U.S. Ethereum spot ETFs could attract between $3.1 billion and $4.8 billion in net inflows in the first five months of trading, according to cryptocurrency research firm K33 Research. K33 senior analyst Vetle Lunde and DeFi analyst David Zimmerman said in a report distributed on Tuesday (4th) that their estimate is based on a market size comparison between Bitcoin (BTC) and Ethereum (ETH) .

According to analysts, approximately 3.3% of the circulating supply of Ethereum currently resides in investment vehicles, continuing a steady downward trend since the peak of the last crypto bull market in November 2021. The trend is similar to what happened with Bitcoin, where the circulating supply of Bitcoin held in investment vehicles fell to 4.1% before the rush to launch Bitcoin spot ETFs, before growing to 5.6%.

The analysts added that globally, existing Ethereum ETPs have approximately 28.2% of the assets under management of their Bitcoin counterparts (excluding U.S. Bitcoin Spot ETFs), while in Canada and Europe the ratio is approximately 33%. While the U.S.-based Ethereum futures ETF lowered this global share, accounting for just 5% of its Bitcoin futures ETF, analysts believe this is due to a mismatch in the timing of their respective launches and is not representative of investment demand.

The analyst added:

“CME’s ETH open interest (OI) currently accounts for 22.9% of BTC size, and has averaged 35% of BTC futures since its launch, indicating that institutional demand for ETH in the United States is significant, which strengthens futures ETFs are unrepresentative outliers.”

Applying these comparable market weights to the Bitcoin spot ETF’s combined net inflows of $14 billion since its January launch, K33’s estimates suggest that the Ethereum spot ETF could accumulate between 800,000 and 1.26 million ether in its first five months coins, equivalent to 0.7% to 1.05% of the circulating supply of Ethereum.

Analysts at K33 added that based on the strong relationship between Bitcoin ETF flows and returns throughout the year, such a large supply absorption could lead to higher Ethereum prices.

Lack of staking mechanism won’t hinder demand

The U.S. Securities and Exchange Commission (SEC) approved a 19b-4 proposal related to Ethereum spot ETFs on May 23, bringing the potential listing of these funds one step closer.
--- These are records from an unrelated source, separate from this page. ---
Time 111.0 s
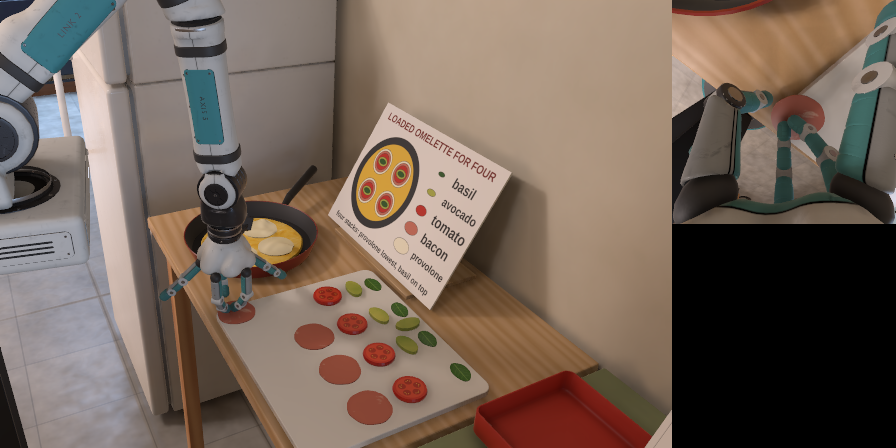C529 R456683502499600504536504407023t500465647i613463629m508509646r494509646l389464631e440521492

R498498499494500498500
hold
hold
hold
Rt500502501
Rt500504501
However, investors must still wait for SEC approval of the S-1 registration statement filed by the fund's issuer before they can begin trading such ETFs.

Ethereum spot ETFs will not generate staking reward benefits at launch, which appears to be a key factor in gaining SEC approval for these products. While some believe that the lack of staking functionality will lead to lower demand for Ethereum spot ETFs due to opportunity costs, K33 analysts disagree, saying:

“More than 98% of Ethereum ETF AUM in Europe and Canada is in non-collateralized ETPs, suggesting that lack of collateral is far from a critical barrier for ETP investors.”